Сталин терпеливо ждал, пока мальчишка устроится на диване. Затем, взяв со стола несколько листков, произнес:
– Товарищ Саша, вот мы тут получили ответ из Наркомата тяжелой промышленности. Они рассмотрели вопрос о создании перспективного патрона меньшей мощности и у них появились некоторые вопросы… – Тут он заметил, что у Белова на лице появилось выражение крайнего удивления, и поинтересовался: – Есть мнение, что и у вас появились вопросы, не так ли?
– Так, и еще как! – ответил Саша и сразу взял быка за рога: – Дайде, они совсем там охренели? Без малого четыре месяца решать вопрос о производстве установочной партии патронов и так и не решить? Они чем вообще занимаются? Чертей рисуют? И, кстати, а почему вообще этот вопрос попал в Наркомат тяжелой промышленности? Патроны – не домны и не мартены…
– А потому, – веско сказал Сталин. – Патронные заводы входят в наркомат товарища Серго.

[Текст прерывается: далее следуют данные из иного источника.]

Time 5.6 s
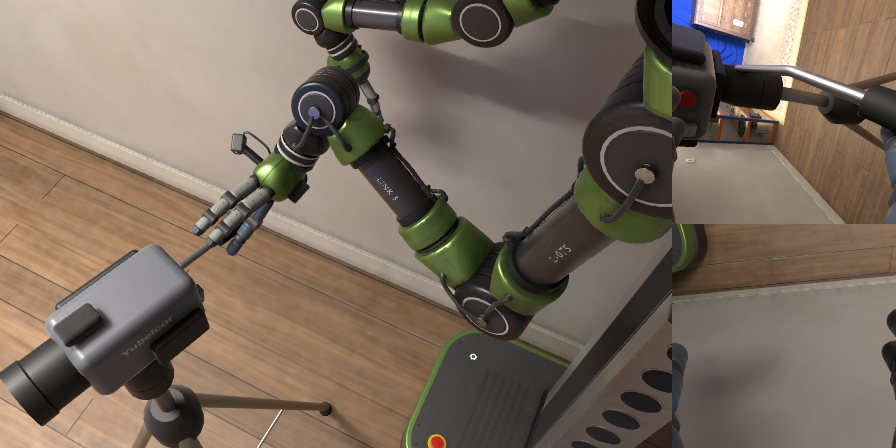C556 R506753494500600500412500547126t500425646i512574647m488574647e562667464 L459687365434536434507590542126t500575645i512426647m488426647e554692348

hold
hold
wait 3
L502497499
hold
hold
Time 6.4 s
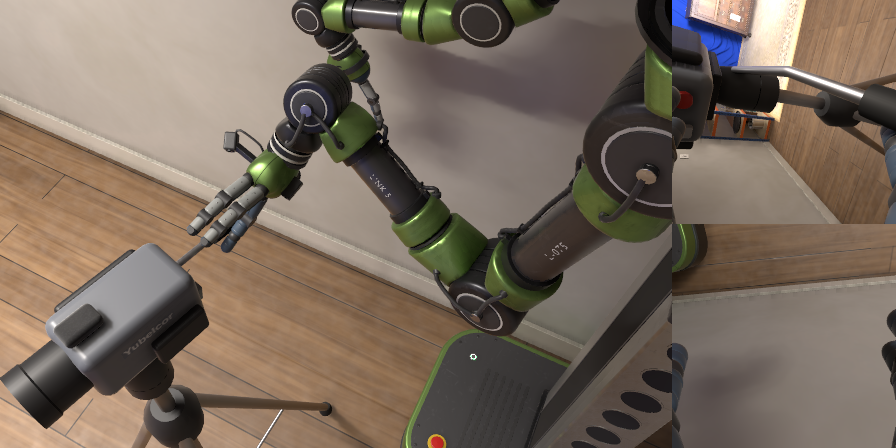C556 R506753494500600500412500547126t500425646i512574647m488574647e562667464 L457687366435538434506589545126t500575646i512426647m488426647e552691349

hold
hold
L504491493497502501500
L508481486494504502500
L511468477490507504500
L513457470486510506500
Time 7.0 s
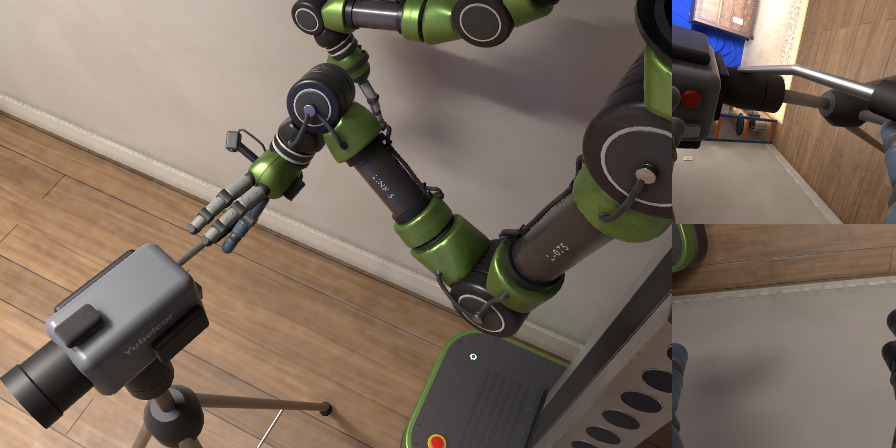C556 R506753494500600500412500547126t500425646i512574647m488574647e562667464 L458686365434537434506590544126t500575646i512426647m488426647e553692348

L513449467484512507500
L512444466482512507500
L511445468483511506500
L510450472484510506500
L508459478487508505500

Саша сделал несколько глубоких вдохов и осторожно спросил:
– А вот это – нормально, если станкостроением, черной металлургией, вооружением и боеприпасами занимается один и тот же наркомат? Орджоникидзе, наверное, – очень хороший человек, но разве одному под силу такую разнонаправленную махину на себе волочь? – Он вдруг хмыкнул. – Ему бы еще до кучи химией и нефтью пополам с электроэнергией заняться – вот была бы сказка…
Сталин издал короткий звук, похожий на рычание. Белов вскинул голову:
– Господи святый и правый! Неужто?! Так у вас что – Совет народных комиссаров из одного Орджоникидзе состоит? Нет, правда? Авиацию тоже он ведет?! Да вы чего?! – Он спрыгнул с дивана, точно подброшенный невидимой пружиной, и подскочил к столу. – Товарищ Сталин, да вы что?! Как же можно все это в одних руках соединять? Там же время отклика[132] такое получается, что четыре месяца – это вообще ни о чем!
Сталин, стиснув зубы, слушал Александра. Лицо его превратилось в застывшую мертвую маску. Трубка давно прогорела и погасла, но он не замечал этого. А Белов, распалившись, уже кричал:
– Авиация, вооружение, топливо, машиностроение, металлургии черная и цветная, химия и что там еще? И все это – один наркомат? «Один народ, один рейх, один фюрер»[133], блин! – Тут ему в голову пришла еще одна мысль, и он продолжил с еще большим напором: – Вы, значит, планируете средства на электрику, химию, авиацию, а потом все это попадает в руки одного наркомата, где благополучно перераспределяется, и в результате вместо азотной кислоты на-гора выдается эн чугунных чушек, так, что ли?!
Иосиф Виссарионович скрипнул зубами: Белов чутьем человека из будущего угадал основную проблему советской промышленности, а вернее – ее планирования. Именно по этой причине ЦК уже давно пытался разделить Наркомат тяжелой промышленности на несколько отдельных наркоматов, но каждый раз эти попытки упирались в противодействие Орджоникидзе, который упорно не желал делиться специалистами и передавать их кому бы то ни было, выпуская из-под собственной руки…
– А есть еще лучший вариант, – продолжал Саша, – если по авиации план выполнят на пятьдесят процентов, а по кирпичам – на двести. Суммарное выполнение плана – сто двадцать пять процентов, можно премию наркомату выписывать. А летать на кирпичах…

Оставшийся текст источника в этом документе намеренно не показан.